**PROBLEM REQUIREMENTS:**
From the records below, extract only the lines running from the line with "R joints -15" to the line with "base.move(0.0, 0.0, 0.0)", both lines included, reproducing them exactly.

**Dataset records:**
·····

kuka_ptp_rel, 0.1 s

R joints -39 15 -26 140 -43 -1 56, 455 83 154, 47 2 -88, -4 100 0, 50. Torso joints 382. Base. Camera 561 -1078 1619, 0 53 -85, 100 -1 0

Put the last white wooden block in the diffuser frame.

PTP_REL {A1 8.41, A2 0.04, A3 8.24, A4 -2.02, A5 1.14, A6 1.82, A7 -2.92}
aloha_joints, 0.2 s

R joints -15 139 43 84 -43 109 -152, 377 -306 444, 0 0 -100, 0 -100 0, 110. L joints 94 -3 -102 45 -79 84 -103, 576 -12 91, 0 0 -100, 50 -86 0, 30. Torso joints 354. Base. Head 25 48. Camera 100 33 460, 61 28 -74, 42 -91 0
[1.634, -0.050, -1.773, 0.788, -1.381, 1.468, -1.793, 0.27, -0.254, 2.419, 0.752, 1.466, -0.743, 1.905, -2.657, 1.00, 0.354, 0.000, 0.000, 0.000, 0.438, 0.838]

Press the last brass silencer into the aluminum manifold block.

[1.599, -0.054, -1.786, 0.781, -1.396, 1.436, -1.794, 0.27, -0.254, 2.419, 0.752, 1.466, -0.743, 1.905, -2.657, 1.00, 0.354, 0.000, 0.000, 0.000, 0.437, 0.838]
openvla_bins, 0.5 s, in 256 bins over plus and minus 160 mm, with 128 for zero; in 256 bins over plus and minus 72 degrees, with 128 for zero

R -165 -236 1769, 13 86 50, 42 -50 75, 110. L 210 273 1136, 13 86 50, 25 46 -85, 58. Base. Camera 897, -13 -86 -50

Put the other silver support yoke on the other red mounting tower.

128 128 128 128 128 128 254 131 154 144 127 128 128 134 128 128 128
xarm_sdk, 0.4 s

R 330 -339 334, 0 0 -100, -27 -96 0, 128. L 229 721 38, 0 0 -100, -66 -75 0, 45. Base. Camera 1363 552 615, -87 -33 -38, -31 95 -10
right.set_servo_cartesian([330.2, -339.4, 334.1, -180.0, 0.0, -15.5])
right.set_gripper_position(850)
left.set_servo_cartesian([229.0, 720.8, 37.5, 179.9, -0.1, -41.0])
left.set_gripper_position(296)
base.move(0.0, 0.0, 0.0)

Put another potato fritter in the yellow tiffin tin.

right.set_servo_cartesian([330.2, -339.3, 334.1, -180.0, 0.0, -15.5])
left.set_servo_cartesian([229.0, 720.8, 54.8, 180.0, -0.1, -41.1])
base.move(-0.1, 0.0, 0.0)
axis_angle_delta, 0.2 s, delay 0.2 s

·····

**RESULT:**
R joints -15 139 43 84 -43 109 -152, 377 -306 444, 0 0 -100, 0 -100 0, 110. L joints 94 -3 -102 45 -79 84 -103, 576 -12 91, 0 0 -100, 50 -86 0, 30. Torso joints 354. Base. Head 25 48. Camera 100 33 460, 61 28 -74, 42 -91 0
[1.634, -0.050, -1.773, 0.788, -1.381, 1.468, -1.793, 0.27, -0.254, 2.419, 0.752, 1.466, -0.743, 1.905, -2.657, 1.00, 0.354, 0.000, 0.000, 0.000, 0.438, 0.838]

Press the last brass silencer into the aluminum manifold block.

[1.599, -0.054, -1.786, 0.781, -1.396, 1.436, -1.794, 0.27, -0.254, 2.419, 0.752, 1.466, -0.743, 1.905, -2.657, 1.00, 0.354, 0.000, 0.000, 0.000, 0.437, 0.838]
openvla_bins, 0.5 s, in 256 bins over plus and minus 160 mm, with 128 for zero; in 256 bins over plus and minus 72 degrees, with 128 for zero

R -165 -236 1769, 13 86 50, 42 -50 75, 110. L 210 273 1136, 13 86 50, 25 46 -85, 58. Base. Camera 897, -13 -86 -50

Put the other silver support yoke on the other red mounting tower.

128 128 128 128 128 128 254 131 154 144 127 128 128 134 128 128 128
xarm_sdk, 0.4 s

R 330 -339 334, 0 0 -100, -27 -96 0, 128. L 229 721 38, 0 0 -100, -66 -75 0, 45. Base. Camera 1363 552 615, -87 -33 -38, -31 95 -10
right.set_servo_cartesian([330.2, -339.4, 334.1, -180.0, 0.0, -15.5])
right.set_gripper_position(850)
left.set_servo_cartesian([229.0, 720.8, 37.5, 179.9, -0.1, -41.0])
left.set_gripper_position(296)
base.move(0.0, 0.0, 0.0)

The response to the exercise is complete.